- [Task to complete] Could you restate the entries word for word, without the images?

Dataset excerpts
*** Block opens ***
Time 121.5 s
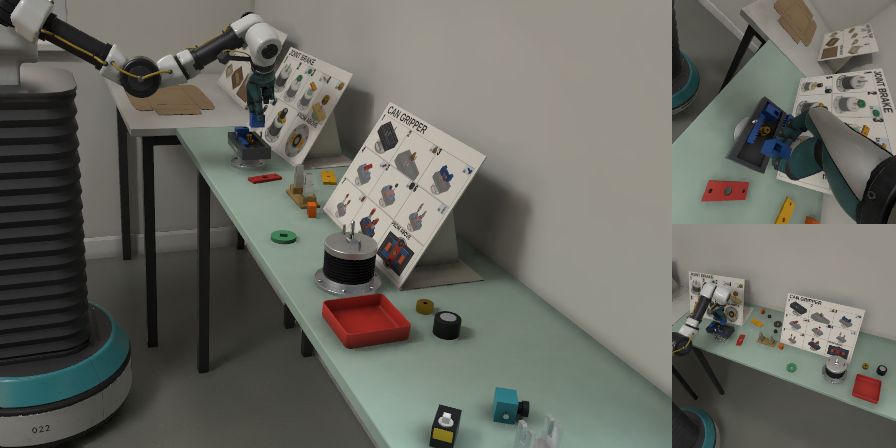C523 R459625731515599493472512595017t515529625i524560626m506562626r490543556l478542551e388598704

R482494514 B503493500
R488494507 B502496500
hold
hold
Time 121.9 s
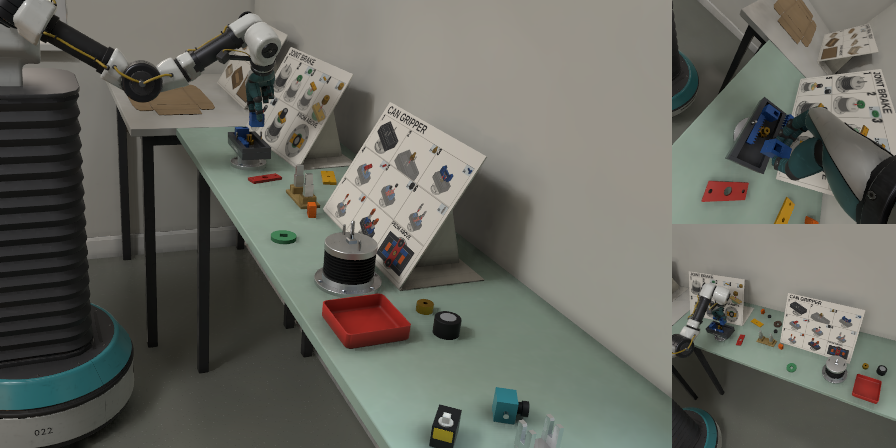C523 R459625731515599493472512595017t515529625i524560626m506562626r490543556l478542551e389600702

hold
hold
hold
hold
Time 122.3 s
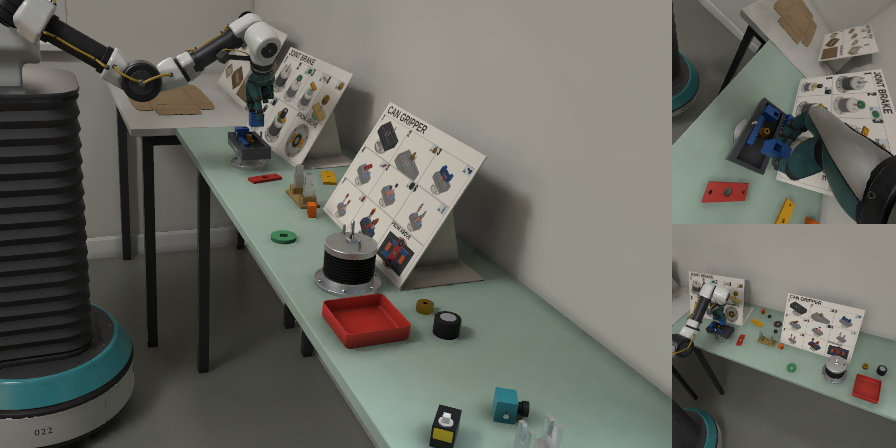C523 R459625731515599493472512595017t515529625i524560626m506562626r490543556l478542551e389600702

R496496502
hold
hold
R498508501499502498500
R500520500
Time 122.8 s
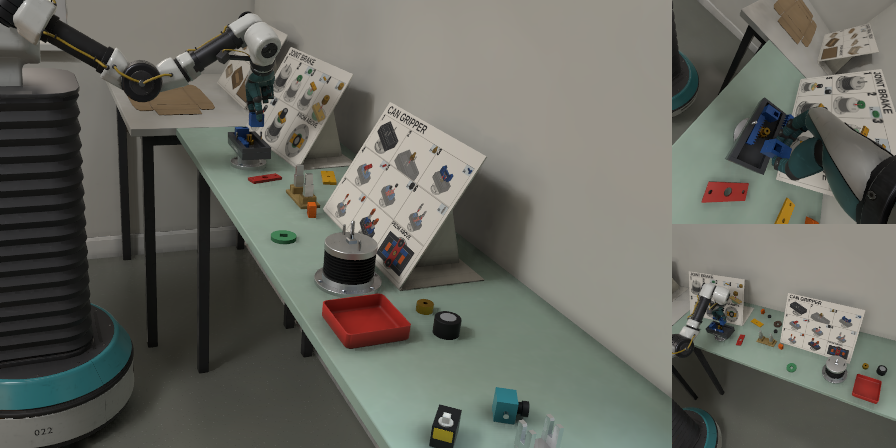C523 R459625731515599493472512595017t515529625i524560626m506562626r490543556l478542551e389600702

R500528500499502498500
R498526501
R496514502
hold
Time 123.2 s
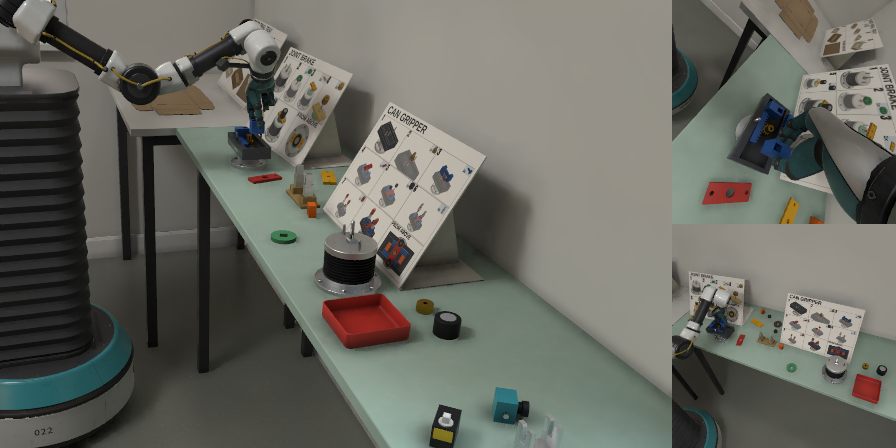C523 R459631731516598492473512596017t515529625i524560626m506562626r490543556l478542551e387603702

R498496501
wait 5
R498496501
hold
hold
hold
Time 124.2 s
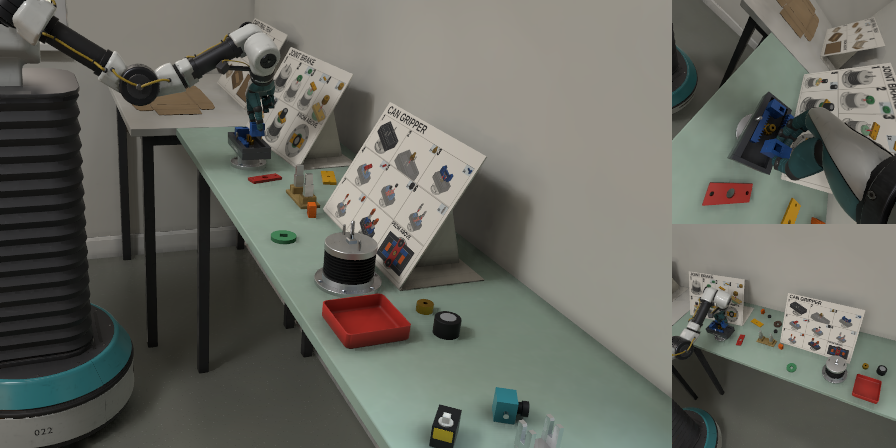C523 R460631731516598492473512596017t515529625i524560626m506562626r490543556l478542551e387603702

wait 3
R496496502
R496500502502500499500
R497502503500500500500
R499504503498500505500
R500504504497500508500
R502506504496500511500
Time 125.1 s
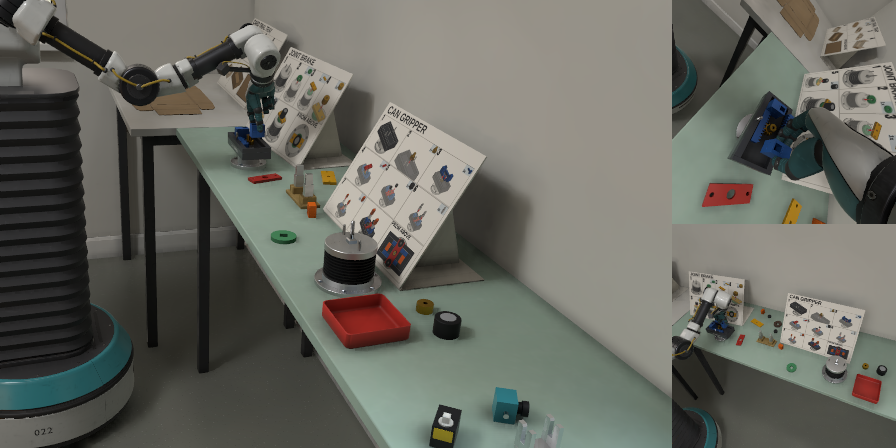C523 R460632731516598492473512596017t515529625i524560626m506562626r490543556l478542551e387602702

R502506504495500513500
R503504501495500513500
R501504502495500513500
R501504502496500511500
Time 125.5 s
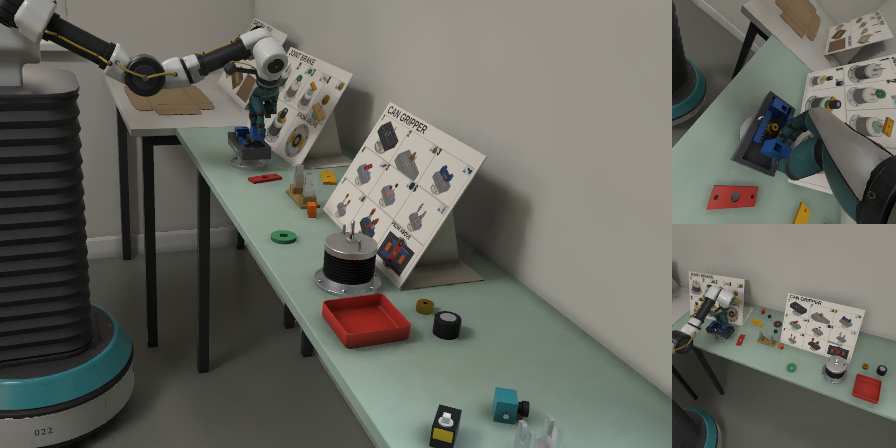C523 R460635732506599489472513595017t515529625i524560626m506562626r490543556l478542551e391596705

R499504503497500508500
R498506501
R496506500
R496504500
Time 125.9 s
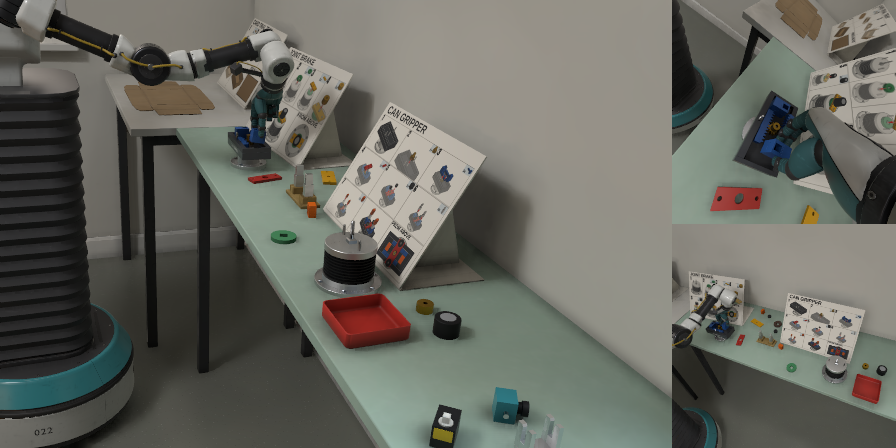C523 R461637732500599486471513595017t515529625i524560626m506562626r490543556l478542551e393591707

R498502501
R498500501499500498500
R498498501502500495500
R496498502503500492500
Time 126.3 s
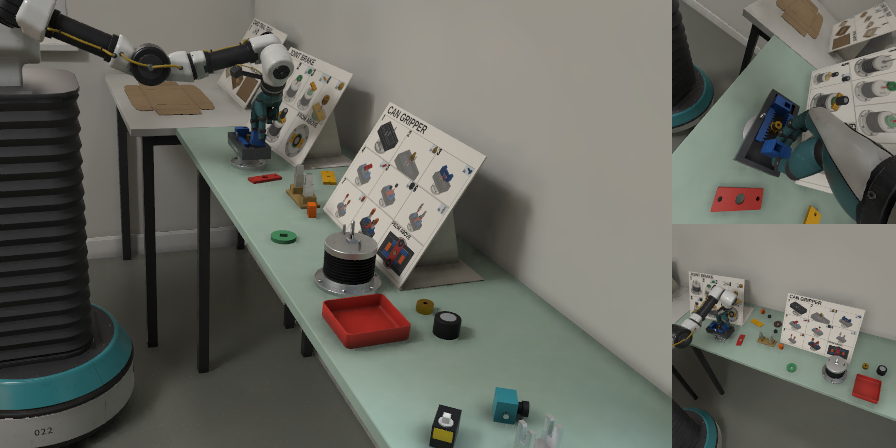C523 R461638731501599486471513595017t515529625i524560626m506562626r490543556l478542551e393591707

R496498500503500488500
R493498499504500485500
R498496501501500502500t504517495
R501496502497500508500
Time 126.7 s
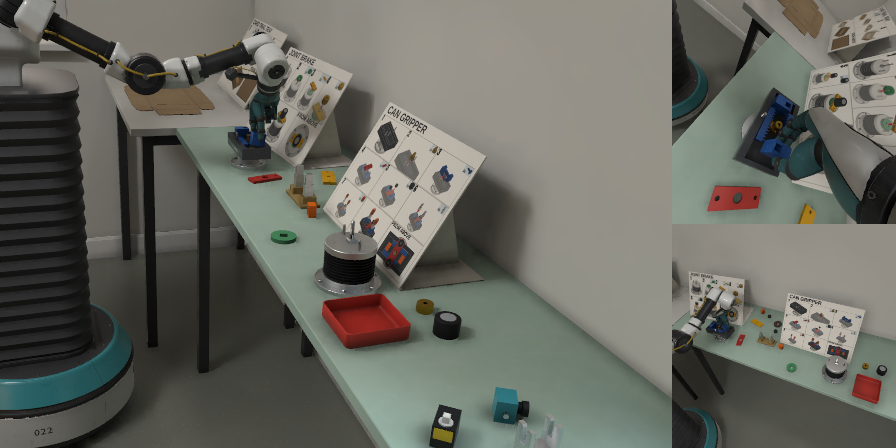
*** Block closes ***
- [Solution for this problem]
Time 121.5 s
C523 R459625731515599493472512595017t515529625i524560626m506562626r490543556l478542551e388598704

R482494514 B503493500
R488494507 B502496500
hold
hold
Time 121.9 s
C523 R459625731515599493472512595017t515529625i524560626m506562626r490543556l478542551e389600702

hold
hold
hold
hold
Time 122.3 s
C523 R459625731515599493472512595017t515529625i524560626m506562626r490543556l478542551e389600702

R496496502
hold
hold
R498508501499502498500
R500520500
Time 122.8 s
C523 R459625731515599493472512595017t515529625i524560626m506562626r490543556l478542551e389600702

R500528500499502498500
R498526501
R496514502
hold
Time 123.2 s
C523 R459631731516598492473512596017t515529625i524560626m506562626r490543556l478542551e387603702

R498496501
wait 5
R498496501
hold
hold
hold
Time 124.2 s
C523 R460631731516598492473512596017t515529625i524560626m506562626r490543556l478542551e387603702

wait 3
R496496502
R496500502502500499500
R497502503500500500500
R499504503498500505500
R500504504497500508500
R502506504496500511500
Time 125.1 s
C523 R460632731516598492473512596017t515529625i524560626m506562626r490543556l478542551e387602702

R502506504495500513500
R503504501495500513500
R501504502495500513500
R501504502496500511500
Time 125.5 s
C523 R460635732506599489472513595017t515529625i524560626m506562626r490543556l478542551e391596705

R499504503497500508500
R498506501
R496506500
R496504500
Time 125.9 s
C523 R461637732500599486471513595017t515529625i524560626m506562626r490543556l478542551e393591707

R498502501
R498500501499500498500
R498498501502500495500
R496498502503500492500
Time 126.3 s
C523 R461638731501599486471513595017t515529625i524560626m506562626r490543556l478542551e393591707

R496498500503500488500
R493498499504500485500
R498496501501500502500t504517495
R501496502497500508500
Time 126.7 s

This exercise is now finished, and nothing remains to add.